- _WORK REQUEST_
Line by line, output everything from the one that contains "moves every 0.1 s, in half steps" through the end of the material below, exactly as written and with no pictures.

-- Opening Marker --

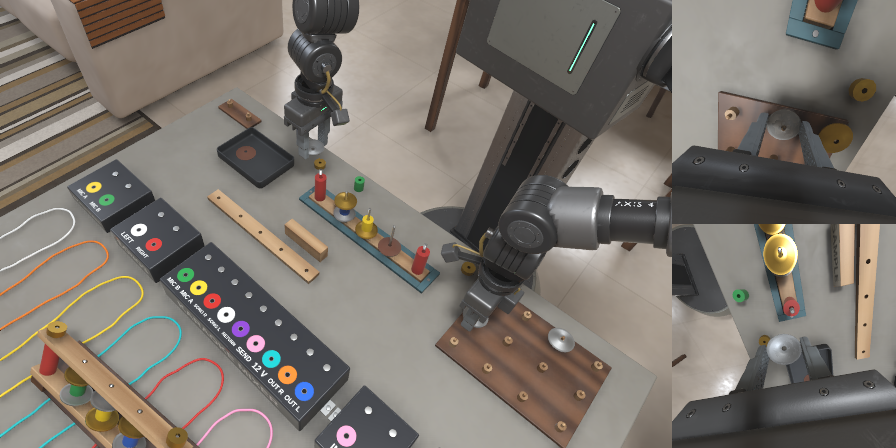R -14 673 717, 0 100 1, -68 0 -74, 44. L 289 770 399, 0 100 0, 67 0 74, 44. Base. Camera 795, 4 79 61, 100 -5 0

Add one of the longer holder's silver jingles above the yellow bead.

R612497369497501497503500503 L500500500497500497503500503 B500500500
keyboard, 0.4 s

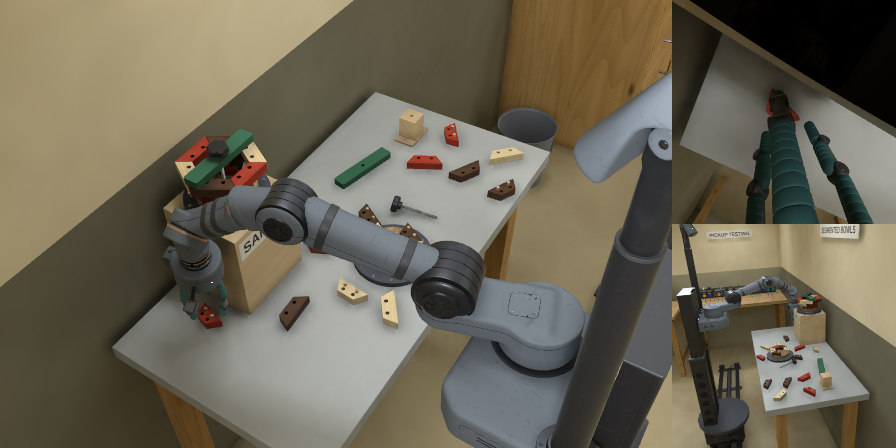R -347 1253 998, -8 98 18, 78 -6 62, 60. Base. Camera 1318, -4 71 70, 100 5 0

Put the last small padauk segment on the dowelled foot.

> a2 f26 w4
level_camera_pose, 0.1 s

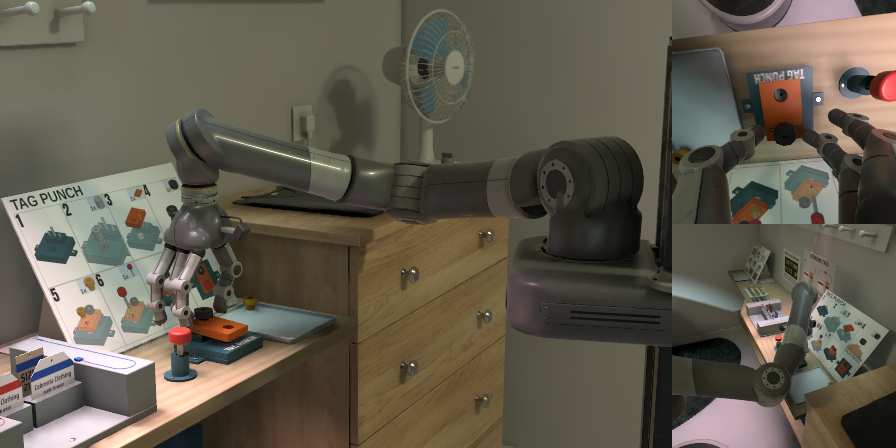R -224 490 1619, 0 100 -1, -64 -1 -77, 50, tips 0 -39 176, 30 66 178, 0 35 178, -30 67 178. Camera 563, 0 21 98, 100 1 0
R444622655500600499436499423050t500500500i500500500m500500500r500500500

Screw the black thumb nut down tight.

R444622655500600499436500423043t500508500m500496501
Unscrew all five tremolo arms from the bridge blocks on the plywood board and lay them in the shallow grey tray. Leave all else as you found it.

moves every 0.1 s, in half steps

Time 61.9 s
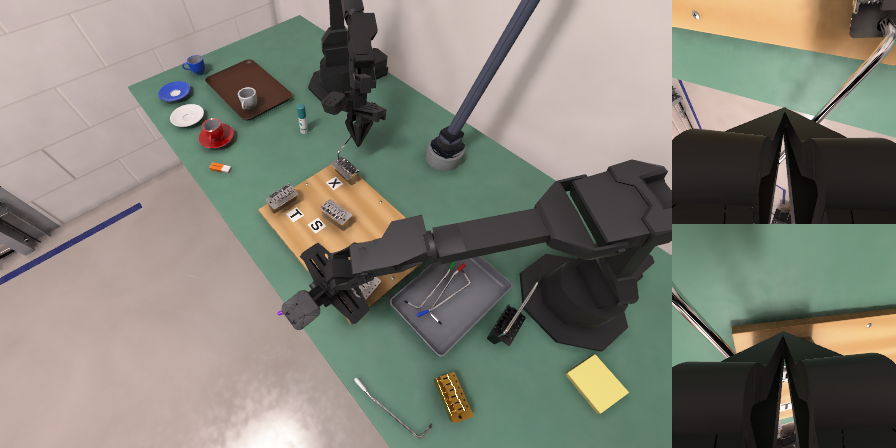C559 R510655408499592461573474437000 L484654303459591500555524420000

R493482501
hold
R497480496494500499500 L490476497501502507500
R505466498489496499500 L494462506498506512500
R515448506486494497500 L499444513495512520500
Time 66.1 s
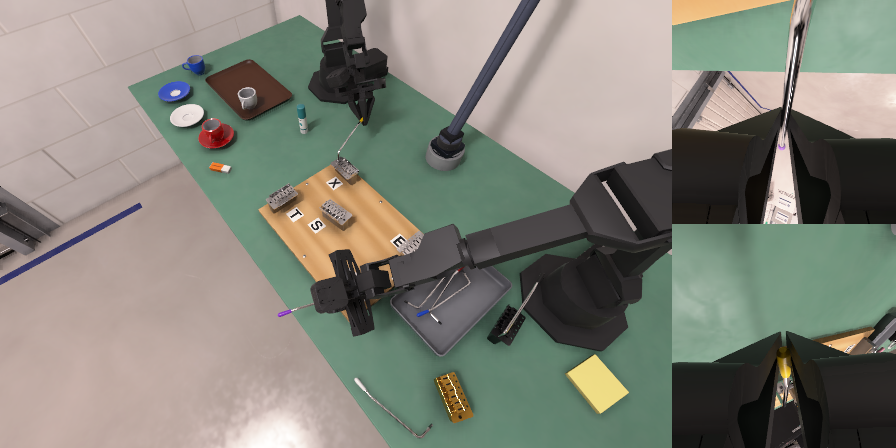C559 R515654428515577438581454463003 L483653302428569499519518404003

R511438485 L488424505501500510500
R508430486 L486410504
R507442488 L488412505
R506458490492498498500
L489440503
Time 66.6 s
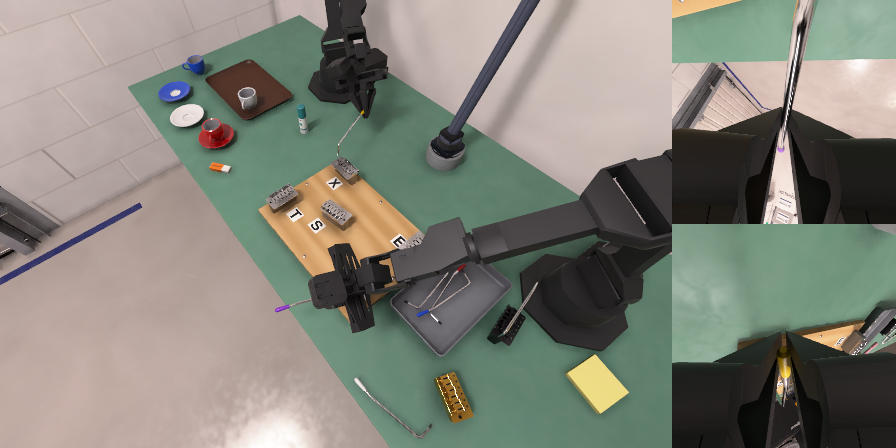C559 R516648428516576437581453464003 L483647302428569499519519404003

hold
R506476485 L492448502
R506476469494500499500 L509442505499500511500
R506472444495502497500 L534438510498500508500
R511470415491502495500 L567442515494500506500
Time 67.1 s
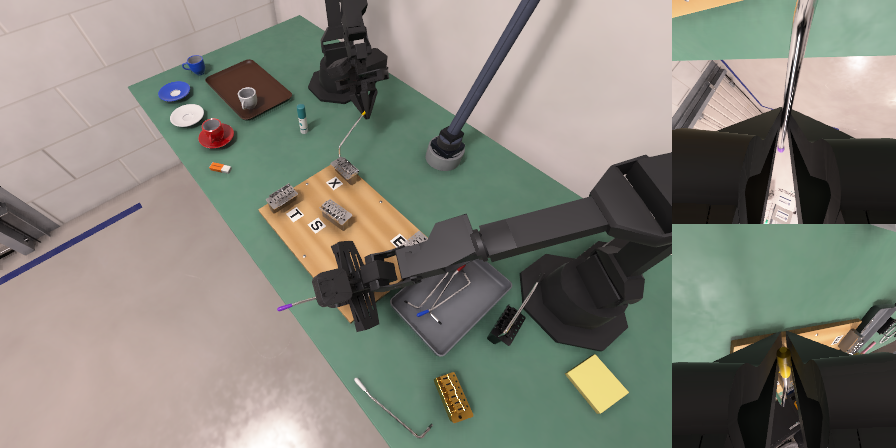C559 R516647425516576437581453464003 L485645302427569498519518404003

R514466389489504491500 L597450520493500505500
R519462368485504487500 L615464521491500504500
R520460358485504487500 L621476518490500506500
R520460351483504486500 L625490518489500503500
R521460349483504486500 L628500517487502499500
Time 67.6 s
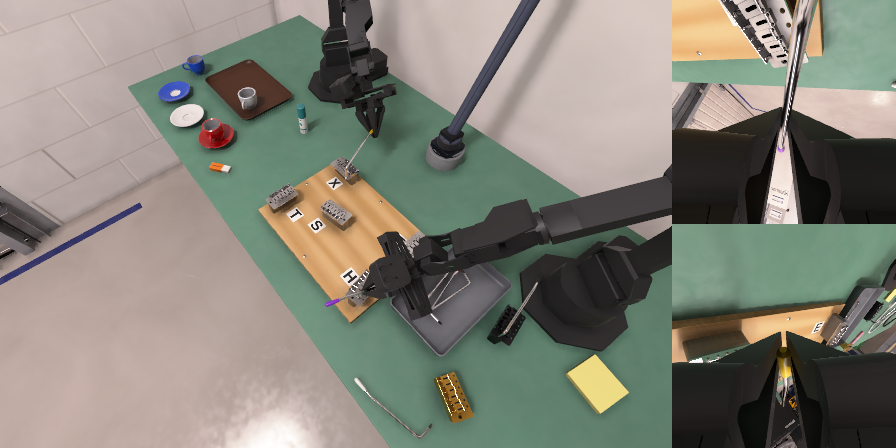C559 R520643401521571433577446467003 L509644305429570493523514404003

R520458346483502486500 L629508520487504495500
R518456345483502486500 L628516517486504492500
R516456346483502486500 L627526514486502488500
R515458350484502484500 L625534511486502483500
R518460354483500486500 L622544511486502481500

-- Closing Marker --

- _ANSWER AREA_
moves every 0.1 s, in half steps

Time 61.9 s
C559 R510655408499592461573474437000 L484654303459591500555524420000

R493482501
hold
R497480496494500499500 L490476497501502507500
R505466498489496499500 L494462506498506512500
R515448506486494497500 L499444513495512520500
Time 66.1 s
C559 R515654428515577438581454463003 L483653302428569499519518404003

R511438485 L488424505501500510500
R508430486 L486410504
R507442488 L488412505
R506458490492498498500
L489440503
Time 66.6 s
C559 R516648428516576437581453464003 L483647302428569499519519404003

hold
R506476485 L492448502
R506476469494500499500 L509442505499500511500
R506472444495502497500 L534438510498500508500
R511470415491502495500 L567442515494500506500
Time 67.1 s
C559 R516647425516576437581453464003 L485645302427569498519518404003

R514466389489504491500 L597450520493500505500
R519462368485504487500 L615464521491500504500
R520460358485504487500 L621476518490500506500
R520460351483504486500 L625490518489500503500
R521460349483504486500 L628500517487502499500
Time 67.6 s
C559 R520643401521571433577446467003 L509644305429570493523514404003

R520458346483502486500 L629508520487504495500
R518456345483502486500 L628516517486504492500
R516456346483502486500 L627526514486502488500
R515458350484502484500 L625534511486502483500
R518460354483500486500 L622544511486502481500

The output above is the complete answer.